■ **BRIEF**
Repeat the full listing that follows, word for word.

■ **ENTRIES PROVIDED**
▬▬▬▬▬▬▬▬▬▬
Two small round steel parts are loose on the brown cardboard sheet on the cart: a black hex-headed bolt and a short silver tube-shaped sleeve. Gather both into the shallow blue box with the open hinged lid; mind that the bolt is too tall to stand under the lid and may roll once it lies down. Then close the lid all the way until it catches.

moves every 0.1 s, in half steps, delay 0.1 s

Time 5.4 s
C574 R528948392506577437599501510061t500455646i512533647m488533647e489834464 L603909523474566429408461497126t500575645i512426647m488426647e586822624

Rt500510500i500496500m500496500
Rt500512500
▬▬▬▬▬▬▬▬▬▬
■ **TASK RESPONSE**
Two small round steel parts are loose on the brown cardboard sheet on the cart: a black hex-headed bolt and a short silver tube-shaped sleeve. Gather both into the shallow blue box with the open hinged lid; mind that the bolt is too tall to stand under the lid and may roll once it lies down. Then close the lid all the way until it catches.

moves every 0.1 s, in half steps, delay 0.1 s

Time 5.4 s
C574 R528948392506577437599501510061t500455646i512533647m488533647e489834464 L603909523474566429408461497126t500575645i512426647m488426647e586822624

Rt500510500i500496500m500496500
Rt500512500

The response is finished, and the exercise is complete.